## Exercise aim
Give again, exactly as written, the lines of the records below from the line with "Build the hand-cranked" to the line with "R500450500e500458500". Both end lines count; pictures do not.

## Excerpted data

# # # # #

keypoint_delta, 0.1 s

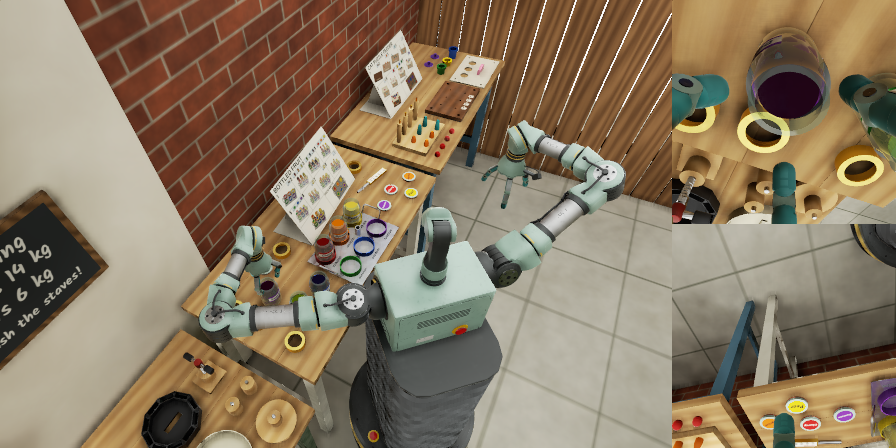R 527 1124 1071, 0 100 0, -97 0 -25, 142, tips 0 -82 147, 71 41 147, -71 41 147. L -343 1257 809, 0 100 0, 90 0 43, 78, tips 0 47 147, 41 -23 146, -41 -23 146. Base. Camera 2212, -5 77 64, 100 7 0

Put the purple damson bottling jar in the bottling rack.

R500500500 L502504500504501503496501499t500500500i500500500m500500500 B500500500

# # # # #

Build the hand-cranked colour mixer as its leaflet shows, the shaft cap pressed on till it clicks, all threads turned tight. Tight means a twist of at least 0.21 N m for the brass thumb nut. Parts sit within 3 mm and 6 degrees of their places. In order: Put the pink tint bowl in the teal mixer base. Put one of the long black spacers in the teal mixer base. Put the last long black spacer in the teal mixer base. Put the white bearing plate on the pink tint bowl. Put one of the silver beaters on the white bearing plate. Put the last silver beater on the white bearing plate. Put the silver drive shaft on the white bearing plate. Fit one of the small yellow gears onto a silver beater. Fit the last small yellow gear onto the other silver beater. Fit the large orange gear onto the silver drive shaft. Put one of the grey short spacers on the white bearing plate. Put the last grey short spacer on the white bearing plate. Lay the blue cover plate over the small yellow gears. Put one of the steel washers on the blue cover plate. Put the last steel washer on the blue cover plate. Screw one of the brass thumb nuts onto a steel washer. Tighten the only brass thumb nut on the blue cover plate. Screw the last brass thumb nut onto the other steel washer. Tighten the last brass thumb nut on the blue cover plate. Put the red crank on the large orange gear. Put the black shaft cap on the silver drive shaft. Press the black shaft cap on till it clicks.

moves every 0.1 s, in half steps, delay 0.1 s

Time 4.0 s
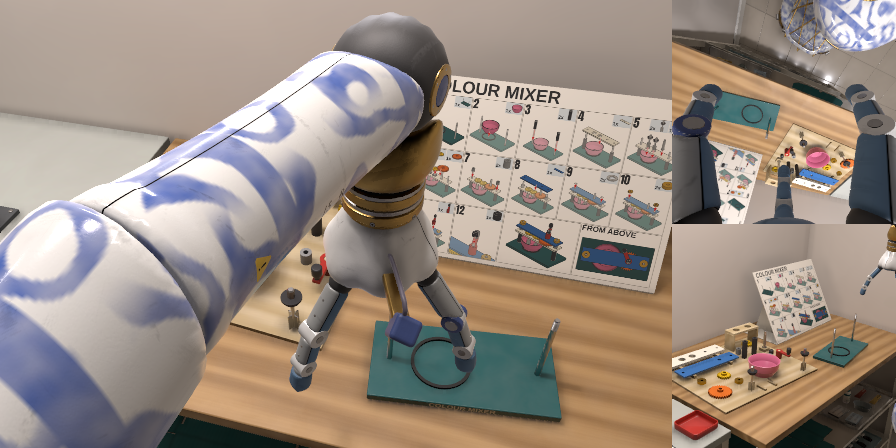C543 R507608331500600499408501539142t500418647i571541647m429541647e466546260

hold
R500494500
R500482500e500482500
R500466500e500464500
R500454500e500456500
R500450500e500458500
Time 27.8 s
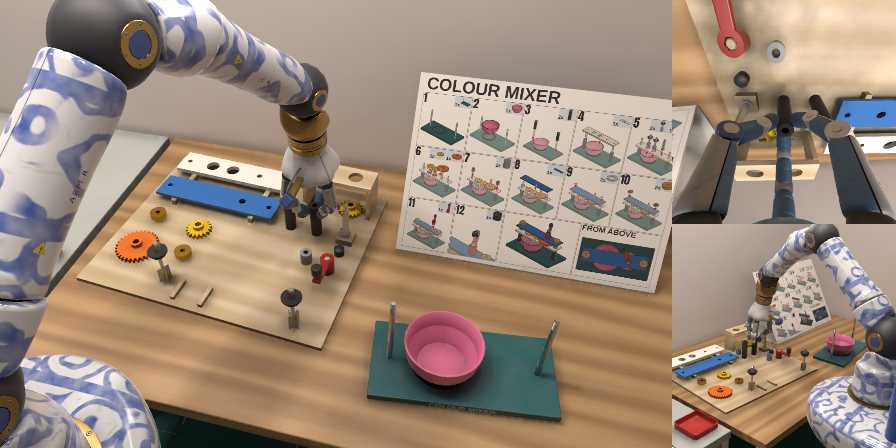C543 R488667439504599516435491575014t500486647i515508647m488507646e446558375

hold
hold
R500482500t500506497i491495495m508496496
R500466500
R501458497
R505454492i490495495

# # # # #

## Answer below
Build the hand-cranked colour mixer as its leaflet shows, the shaft cap pressed on till it clicks, all threads turned tight. Tight means a twist of at least 0.21 N m for the brass thumb nut. Parts sit within 3 mm and 6 degrees of their places. In order: Put the pink tint bowl in the teal mixer base. Put one of the long black spacers in the teal mixer base. Put the last long black spacer in the teal mixer base. Put the white bearing plate on the pink tint bowl. Put one of the silver beaters on the white bearing plate. Put the last silver beater on the white bearing plate. Put the silver drive shaft on the white bearing plate. Fit one of the small yellow gears onto a silver beater. Fit the last small yellow gear onto the other silver beater. Fit the large orange gear onto the silver drive shaft. Put one of the grey short spacers on the white bearing plate. Put the last grey short spacer on the white bearing plate. Lay the blue cover plate over the small yellow gears. Put one of the steel washers on the blue cover plate. Put the last steel washer on the blue cover plate. Screw one of the brass thumb nuts onto a steel washer. Tighten the only brass thumb nut on the blue cover plate. Screw the last brass thumb nut onto the other steel washer. Tighten the last brass thumb nut on the blue cover plate. Put the red crank on the large orange gear. Put the black shaft cap on the silver drive shaft. Press the black shaft cap on till it clicks.

moves every 0.1 s, in half steps, delay 0.1 s

Time 4.0 s
C543 R507608331500600499408501539142t500418647i571541647m429541647e466546260

hold
R500494500
R500482500e500482500
R500466500e500464500
R500454500e500456500
R500450500e500458500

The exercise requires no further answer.